[Mesa-dev,44/95] i965/vec4: teach CSE about exec_size, group and doubles

Submitted by Iago Toral Quiroga on July 19, 2016, 10:40 a.m.

Details

Message ID 1468924892-6910-45-git-send-email-itoral@igalia.com
State New
Headers show
Series "i965 Haswell ARB_gpu_shader_fp64 / OpenGL 4.0" ( rev: 2 1 ) in Mesa

Not browsing as part of any series.

Commit Message

Iago Toral Quiroga July 19, 2016, 10:40 a.m.
---
 src/mesa/drivers/dri/i965/brw_vec4_cse.cpp | 30 ++++++++++++++++++++++++------
 1 file changed, 24 insertions(+), 6 deletions(-)

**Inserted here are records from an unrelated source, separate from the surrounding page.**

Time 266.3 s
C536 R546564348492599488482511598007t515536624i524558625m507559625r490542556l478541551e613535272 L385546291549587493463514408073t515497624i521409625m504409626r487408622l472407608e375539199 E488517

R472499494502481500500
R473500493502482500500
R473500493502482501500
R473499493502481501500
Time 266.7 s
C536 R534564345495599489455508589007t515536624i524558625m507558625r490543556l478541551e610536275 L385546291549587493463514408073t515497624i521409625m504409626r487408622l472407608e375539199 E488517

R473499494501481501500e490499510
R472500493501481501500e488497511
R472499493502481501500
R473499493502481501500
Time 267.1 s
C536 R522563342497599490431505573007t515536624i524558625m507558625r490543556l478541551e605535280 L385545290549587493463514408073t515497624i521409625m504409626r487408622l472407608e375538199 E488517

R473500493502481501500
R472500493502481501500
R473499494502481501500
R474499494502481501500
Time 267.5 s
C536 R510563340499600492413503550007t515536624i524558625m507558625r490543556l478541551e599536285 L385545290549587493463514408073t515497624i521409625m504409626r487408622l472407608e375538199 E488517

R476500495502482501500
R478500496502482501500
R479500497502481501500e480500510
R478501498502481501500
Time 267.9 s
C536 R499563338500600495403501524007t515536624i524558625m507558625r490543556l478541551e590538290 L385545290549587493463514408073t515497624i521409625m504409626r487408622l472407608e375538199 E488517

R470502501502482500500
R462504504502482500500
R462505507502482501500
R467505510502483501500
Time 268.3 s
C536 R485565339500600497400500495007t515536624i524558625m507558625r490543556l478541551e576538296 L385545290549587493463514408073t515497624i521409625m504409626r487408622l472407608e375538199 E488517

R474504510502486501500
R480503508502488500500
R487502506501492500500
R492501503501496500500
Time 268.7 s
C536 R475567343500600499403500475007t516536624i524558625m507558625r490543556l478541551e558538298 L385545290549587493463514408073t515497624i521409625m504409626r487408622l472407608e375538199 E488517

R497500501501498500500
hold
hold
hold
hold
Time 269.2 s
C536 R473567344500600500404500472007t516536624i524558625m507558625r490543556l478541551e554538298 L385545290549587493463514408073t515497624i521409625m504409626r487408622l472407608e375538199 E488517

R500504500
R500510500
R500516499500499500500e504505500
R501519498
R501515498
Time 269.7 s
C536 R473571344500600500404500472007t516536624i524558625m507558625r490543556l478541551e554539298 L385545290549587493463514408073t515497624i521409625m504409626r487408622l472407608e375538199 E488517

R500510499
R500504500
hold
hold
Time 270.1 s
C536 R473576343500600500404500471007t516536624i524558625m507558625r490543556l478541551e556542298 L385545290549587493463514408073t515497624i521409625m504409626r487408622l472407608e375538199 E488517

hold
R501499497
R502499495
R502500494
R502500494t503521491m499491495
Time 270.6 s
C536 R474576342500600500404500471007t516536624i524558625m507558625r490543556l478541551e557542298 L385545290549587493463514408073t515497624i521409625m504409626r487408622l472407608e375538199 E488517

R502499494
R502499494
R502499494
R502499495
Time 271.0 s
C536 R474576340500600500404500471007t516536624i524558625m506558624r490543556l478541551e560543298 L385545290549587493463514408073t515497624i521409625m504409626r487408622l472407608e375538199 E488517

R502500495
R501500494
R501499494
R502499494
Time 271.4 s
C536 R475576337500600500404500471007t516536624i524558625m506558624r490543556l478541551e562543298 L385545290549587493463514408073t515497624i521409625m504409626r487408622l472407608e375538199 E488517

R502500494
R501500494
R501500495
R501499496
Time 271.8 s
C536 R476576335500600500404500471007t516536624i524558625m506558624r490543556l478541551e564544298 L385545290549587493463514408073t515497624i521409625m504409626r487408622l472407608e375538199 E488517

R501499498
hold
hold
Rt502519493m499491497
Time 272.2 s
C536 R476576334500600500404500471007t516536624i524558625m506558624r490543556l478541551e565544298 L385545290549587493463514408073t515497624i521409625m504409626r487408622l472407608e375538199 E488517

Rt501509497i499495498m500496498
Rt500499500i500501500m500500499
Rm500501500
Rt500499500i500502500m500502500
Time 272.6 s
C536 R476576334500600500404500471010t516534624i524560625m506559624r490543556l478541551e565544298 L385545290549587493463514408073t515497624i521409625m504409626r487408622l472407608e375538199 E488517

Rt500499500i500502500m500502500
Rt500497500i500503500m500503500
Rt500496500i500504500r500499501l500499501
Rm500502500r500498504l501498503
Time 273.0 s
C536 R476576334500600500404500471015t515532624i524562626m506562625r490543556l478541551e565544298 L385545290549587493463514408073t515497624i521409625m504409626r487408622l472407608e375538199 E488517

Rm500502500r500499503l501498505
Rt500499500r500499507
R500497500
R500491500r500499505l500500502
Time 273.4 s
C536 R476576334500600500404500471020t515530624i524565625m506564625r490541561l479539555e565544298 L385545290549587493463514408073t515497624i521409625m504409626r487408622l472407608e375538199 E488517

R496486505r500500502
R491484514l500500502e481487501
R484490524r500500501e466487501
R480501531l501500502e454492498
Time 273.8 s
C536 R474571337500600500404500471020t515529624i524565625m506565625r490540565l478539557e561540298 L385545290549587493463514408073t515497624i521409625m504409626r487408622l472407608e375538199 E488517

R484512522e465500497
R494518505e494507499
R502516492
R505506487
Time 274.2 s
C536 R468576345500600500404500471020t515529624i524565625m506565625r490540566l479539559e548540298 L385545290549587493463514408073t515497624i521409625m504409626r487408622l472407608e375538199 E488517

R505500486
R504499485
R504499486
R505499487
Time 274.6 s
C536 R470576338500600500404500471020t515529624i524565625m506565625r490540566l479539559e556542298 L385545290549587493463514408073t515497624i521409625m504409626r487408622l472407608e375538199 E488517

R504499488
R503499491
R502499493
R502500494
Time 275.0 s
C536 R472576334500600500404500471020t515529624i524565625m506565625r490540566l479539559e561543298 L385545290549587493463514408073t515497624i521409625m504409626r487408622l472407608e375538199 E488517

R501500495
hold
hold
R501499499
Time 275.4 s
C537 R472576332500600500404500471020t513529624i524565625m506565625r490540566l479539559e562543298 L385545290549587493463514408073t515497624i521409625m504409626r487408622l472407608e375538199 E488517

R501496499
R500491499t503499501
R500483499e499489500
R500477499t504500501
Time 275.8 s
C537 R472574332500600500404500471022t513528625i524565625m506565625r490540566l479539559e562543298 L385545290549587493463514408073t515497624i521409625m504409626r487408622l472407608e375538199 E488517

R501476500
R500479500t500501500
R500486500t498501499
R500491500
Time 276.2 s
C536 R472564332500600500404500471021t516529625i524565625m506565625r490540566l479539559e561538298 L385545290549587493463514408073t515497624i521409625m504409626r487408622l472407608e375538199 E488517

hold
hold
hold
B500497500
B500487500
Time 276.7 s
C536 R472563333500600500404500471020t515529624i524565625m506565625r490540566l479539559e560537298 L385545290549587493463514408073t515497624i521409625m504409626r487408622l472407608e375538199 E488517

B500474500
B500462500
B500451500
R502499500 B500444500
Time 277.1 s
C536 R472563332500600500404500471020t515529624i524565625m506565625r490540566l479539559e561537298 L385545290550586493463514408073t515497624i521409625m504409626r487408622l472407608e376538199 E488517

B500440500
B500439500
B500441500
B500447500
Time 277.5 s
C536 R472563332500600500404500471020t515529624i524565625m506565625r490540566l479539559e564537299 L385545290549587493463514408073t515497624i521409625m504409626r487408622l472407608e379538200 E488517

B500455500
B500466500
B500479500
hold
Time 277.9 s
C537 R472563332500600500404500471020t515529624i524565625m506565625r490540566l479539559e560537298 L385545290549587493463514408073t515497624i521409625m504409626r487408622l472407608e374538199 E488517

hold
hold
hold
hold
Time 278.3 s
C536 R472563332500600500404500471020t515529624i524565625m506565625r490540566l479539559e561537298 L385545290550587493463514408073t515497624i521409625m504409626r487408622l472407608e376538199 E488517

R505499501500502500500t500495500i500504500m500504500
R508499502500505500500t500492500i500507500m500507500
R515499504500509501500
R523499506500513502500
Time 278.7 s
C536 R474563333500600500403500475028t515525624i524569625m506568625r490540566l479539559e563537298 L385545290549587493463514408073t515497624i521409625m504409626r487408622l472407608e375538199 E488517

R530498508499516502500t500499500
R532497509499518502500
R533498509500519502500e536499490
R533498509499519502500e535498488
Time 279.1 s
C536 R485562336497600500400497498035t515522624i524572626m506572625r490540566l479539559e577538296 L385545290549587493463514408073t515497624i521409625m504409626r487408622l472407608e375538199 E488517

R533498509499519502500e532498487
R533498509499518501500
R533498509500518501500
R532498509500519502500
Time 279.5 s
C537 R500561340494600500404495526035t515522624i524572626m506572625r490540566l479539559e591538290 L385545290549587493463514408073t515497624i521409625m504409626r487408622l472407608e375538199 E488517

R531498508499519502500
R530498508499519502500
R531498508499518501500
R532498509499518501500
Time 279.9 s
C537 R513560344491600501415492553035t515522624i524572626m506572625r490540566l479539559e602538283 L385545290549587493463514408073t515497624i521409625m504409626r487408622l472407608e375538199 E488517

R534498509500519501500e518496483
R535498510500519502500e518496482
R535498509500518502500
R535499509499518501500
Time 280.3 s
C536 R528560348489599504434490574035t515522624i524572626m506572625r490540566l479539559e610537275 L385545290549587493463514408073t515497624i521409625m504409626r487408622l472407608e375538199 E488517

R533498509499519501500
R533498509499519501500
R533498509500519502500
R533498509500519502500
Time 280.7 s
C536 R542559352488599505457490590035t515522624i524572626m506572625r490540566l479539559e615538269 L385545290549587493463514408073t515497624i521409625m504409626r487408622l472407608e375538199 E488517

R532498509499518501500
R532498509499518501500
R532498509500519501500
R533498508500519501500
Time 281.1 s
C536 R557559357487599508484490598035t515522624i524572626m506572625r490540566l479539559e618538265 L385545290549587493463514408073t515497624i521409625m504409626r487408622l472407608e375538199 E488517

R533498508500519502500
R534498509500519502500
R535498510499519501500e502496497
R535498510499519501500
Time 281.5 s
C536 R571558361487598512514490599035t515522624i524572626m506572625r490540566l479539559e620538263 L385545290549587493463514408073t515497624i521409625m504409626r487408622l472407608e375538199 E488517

Patch hide | download patch | download mbox

diff --git a/src/mesa/drivers/dri/i965/brw_vec4_cse.cpp b/src/mesa/drivers/dri/i965/brw_vec4_cse.cpp
index 0c1f0c3..d1bd9fa 100644
--- a/src/mesa/drivers/dri/i965/brw_vec4_cse.cpp
+++ b/src/mesa/drivers/dri/i965/brw_vec4_cse.cpp
@@ -130,6 +130,8 @@  instructions_match(vec4_instruction *a, vec4_instruction *b)
           a->dst.writemask == b->dst.writemask &&
           a->force_writemask_all == b->force_writemask_all &&
           a->regs_written == b->regs_written &&
+          a->exec_size == b->exec_size &&
+          a->group == b->group &&
           operands_match(a, b);
 }
 
@@ -181,9 +183,17 @@  vec4_visitor::opt_cse_local(bblock_t *block)
                                               entry->generator->regs_written),
                                            NULL), inst->dst.type);
 
-               for (unsigned i = 0; i < entry->generator->regs_written; ++i) {
-                  vec4_instruction *copy = MOV(offset(entry->generator->dst, i),
-                                               offset(entry->tmp, i));
+               unsigned type_scale = DIV_ROUND_UP(type_sz(entry->tmp.type), 4);
+               unsigned regs_per_mov =
+                   DIV_ROUND_UP(type_scale * entry->generator->exec_size, 8);
+               unsigned num_copy_movs =
+                  DIV_ROUND_UP(entry->generator->regs_written, regs_per_mov);
+               for (unsigned i = 0; i < num_copy_movs; ++i) {
+                  vec4_instruction *copy =
+                     MOV(offset(entry->generator->dst, i * regs_per_mov),
+                                offset(entry->tmp, i * regs_per_mov));
+                  copy->exec_size = entry->generator->exec_size;
+                  copy->group = entry->generator->group;
                   copy->force_writemask_all =
                      entry->generator->force_writemask_all;
                   entry->generator->insert_after(block, copy);
@@ -196,9 +206,17 @@  vec4_visitor::opt_cse_local(bblock_t *block)
             if (!inst->dst.is_null()) {
                assert(inst->dst.type == entry->tmp.type);
 
-               for (unsigned i = 0; i < inst->regs_written; ++i) {
-                  vec4_instruction *copy = MOV(offset(inst->dst, i),
-                                               offset(entry->tmp, i));
+               unsigned type_scale = DIV_ROUND_UP(type_sz(inst->dst.type), 4);
+               unsigned regs_per_mov =
+                   DIV_ROUND_UP(type_scale * inst->exec_size, 8);
+               unsigned num_copy_movs =
+                  DIV_ROUND_UP(inst->regs_written, regs_per_mov);
+               for (unsigned i = 0; i < num_copy_movs; ++i) {
+                  vec4_instruction *copy =
+                     MOV(offset(inst->dst, i * regs_per_mov),
+                         offset(entry->tmp, i * regs_per_mov));
+                  copy->exec_size = inst->exec_size;
+                  copy->group = inst->group;
                   copy->force_writemask_all = inst->force_writemask_all;
                   inst->insert_before(block, copy);
                }